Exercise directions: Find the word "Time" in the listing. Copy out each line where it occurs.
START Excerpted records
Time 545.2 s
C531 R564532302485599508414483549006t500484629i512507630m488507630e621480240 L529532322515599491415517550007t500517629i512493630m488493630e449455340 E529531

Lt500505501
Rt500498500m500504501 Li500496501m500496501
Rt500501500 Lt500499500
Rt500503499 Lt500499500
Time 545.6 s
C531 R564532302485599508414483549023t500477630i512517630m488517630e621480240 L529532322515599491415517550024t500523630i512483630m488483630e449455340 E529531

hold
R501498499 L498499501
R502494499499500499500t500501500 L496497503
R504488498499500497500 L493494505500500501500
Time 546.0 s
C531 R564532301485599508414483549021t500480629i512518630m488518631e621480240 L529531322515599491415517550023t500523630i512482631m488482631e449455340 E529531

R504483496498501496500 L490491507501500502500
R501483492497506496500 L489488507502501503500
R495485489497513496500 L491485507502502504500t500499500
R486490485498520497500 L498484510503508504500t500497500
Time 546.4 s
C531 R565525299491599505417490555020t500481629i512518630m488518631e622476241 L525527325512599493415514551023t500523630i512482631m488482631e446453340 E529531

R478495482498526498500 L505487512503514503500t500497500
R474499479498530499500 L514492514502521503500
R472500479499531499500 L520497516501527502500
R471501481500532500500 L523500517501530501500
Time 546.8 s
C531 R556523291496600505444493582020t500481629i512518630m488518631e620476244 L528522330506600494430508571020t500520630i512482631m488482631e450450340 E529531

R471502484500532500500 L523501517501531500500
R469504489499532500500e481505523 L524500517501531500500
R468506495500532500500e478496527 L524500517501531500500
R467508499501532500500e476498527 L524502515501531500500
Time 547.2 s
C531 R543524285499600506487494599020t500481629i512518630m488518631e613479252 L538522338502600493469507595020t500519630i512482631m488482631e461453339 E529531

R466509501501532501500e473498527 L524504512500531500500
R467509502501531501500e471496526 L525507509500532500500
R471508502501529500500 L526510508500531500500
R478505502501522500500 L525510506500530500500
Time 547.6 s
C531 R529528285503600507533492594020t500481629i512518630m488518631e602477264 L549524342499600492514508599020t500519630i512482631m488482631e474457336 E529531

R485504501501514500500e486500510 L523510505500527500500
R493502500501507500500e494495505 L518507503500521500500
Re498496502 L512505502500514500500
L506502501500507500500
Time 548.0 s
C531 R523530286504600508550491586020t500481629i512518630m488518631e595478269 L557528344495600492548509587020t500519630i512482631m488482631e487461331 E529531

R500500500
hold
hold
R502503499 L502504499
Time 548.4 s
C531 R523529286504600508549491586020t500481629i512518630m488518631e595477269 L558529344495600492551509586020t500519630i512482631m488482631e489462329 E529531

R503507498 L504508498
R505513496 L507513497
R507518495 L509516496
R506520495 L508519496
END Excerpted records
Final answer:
Time 545.2 s
Time 545.6 s
Time 546.0 s
Time 546.4 s
Time 546.8 s
Time 547.2 s
Time 547.6 s
Time 548.0 s
Time 548.4 s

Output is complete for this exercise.